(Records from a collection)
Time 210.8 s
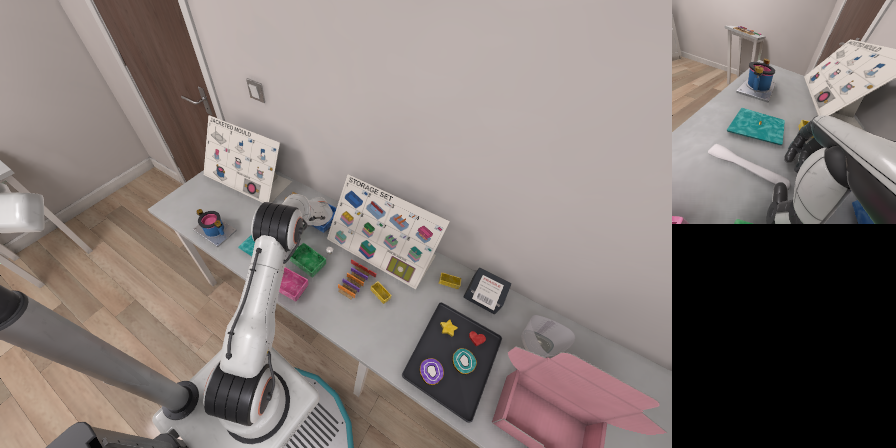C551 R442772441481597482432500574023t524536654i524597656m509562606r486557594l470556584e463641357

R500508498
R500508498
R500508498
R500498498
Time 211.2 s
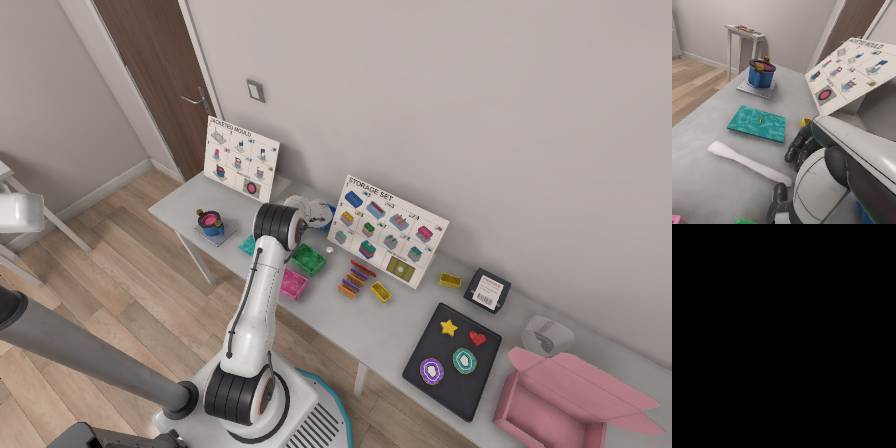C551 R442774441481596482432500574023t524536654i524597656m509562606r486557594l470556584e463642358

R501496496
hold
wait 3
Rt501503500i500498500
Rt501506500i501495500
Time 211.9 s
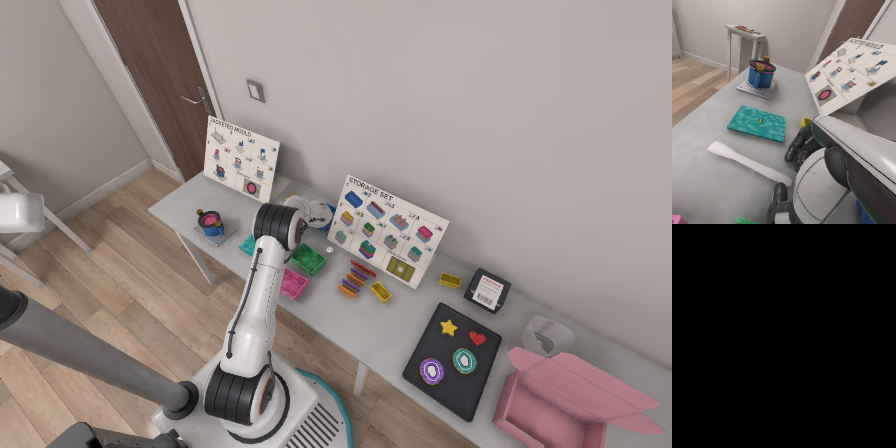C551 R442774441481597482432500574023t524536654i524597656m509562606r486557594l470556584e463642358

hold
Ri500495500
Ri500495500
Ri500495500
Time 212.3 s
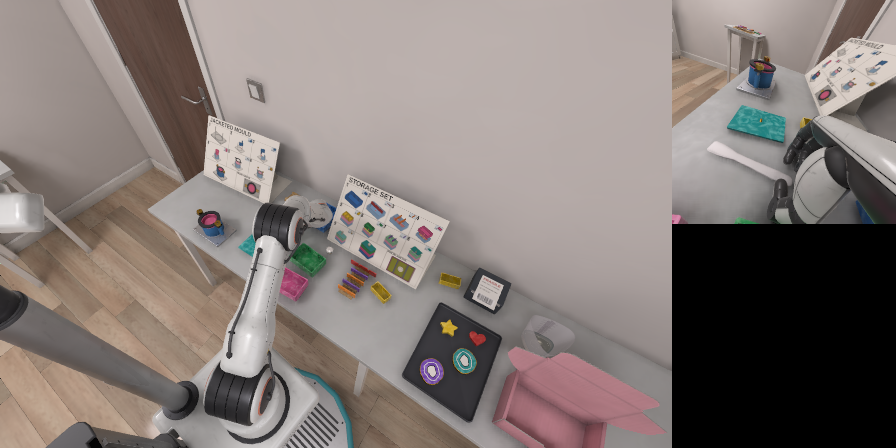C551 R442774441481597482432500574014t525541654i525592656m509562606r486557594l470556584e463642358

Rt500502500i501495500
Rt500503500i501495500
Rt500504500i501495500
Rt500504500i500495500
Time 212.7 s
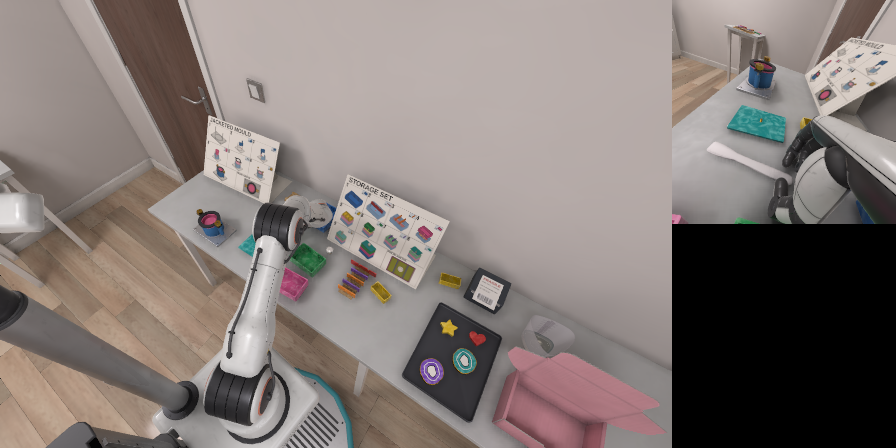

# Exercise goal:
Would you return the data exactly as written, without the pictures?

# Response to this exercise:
Time 210.8 s
C551 R442772441481597482432500574023t524536654i524597656m509562606r486557594l470556584e463641357

R500508498
R500508498
R500508498
R500498498
Time 211.2 s
C551 R442774441481596482432500574023t524536654i524597656m509562606r486557594l470556584e463642358

R501496496
hold
wait 3
Rt501503500i500498500
Rt501506500i501495500
Time 211.9 s
C551 R442774441481597482432500574023t524536654i524597656m509562606r486557594l470556584e463642358

hold
Ri500495500
Ri500495500
Ri500495500
Time 212.3 s
C551 R442774441481597482432500574014t525541654i525592656m509562606r486557594l470556584e463642358

Rt500502500i501495500
Rt500503500i501495500
Rt500504500i501495500
Rt500504500i500495500
Time 212.7 s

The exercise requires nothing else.